We then try more parallelism strategies. In other words, we try parallelize different sections and find best regions to parallelize. In ed67aff, we achieve 0.35s using 8 threads on an 8-core machine, which is 4.2x faster than the sequential version tested on the same machine. We then optimize the code logic further by removing unnecessary data structures (e.g. we removed an array and used one local variable instead) and reducing computation steps (e.g. rather than calculate attention for each neighbor and then find max attention, we only calculate max heat from neighborhoods and then use max heat to calculate max attention). This leads to a slight improvement on performance, but overall speedup remains roughly the same.

Experiment

The experiment is conducted in a CMU GHC machine, an 8-core Intel(R) Core(TM) i7-9700 CPU @ 3.00GHz machine.

Number of Threads Time Speedup
1x 1.4975s 1x
4x 0.5224s 2.87x
6x 0.3532s 4.24x
8x 0.3508s 4.27x

We can see that the program scales well when the number of threads is smaller than or equal to 6. This is because the max number of attention heads is 6. Adding more threads does not help here. The fact that 8x threads perform slightly better than 4x threads is due to the activation function parallelism. In activation function, we parallelize the computations by nodes, partly because there is no presence of "head" in activation step.

Node-wise Parallelism

Head-wise parallelism does not scale when the number of threads exceeds number of heads. When we use a powerful machine or even a super computer where we have 64x or even 128x threads, we have to use a different parallelism strategy. In this section, we discuss the node-wise parallelism strategy we adopt.

Change loop order

Converting the program from head-wise parallelism to node-wise parallelism is straight-forward. In many places, we have nested for-loops in the following format:

for (int i = 0; i < num_heads; i++) {
    for (int j = 0; j < num_nodes; j++) {
        // do stuff
    }
}    

To leverage node-wise parallelism, we change the loop order into the following sequence:

for (int j = 0; j < num_nodes; j++) {
    for (int i = 0; i < num_heads; i++) {
        // do stuff
    }
}    

Then we add OpenMP pragma before the outer loop, and we are done.

Experiment

The experiment is conducted in a Pittsburgh Supercomputing Center (PSC) machine.
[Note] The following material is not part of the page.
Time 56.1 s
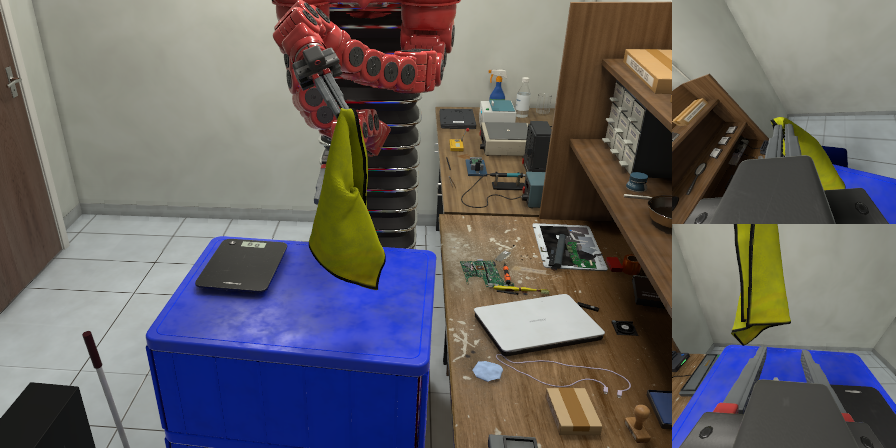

Number of Threads Time Speedup
1x 1.5825s 1x
4x 0.4303s 3.68x
16x 0.1469s 10.77x
64x 0.0814s 19.44x
128x 0.1959s 8.08x

We also record the elapsed time for the critical section in the code: 0.043 seconds. According to Amdahl's law, the theoretical maximum speedup that can be achieved using N processors is: S(N) = 1/((1-P)+(P/N)), where P is the portion of the program that can be made parallel. In our case, P = 0.9728. Therefore, S(64) = 23.58, meaning that the maximum speedup we can achieve for 64 threads is 23.58, which is close to the value we achieve in the experiment.

Interestingly, 128x is much slower than 64x threads and slightly slower than 16x threads. Due to the lack of profiling tool on PSC machine, we cannot analyze cache references and cache misses, but our hypothesis is that the increasing number of threads causes more and more cache contentions and misses.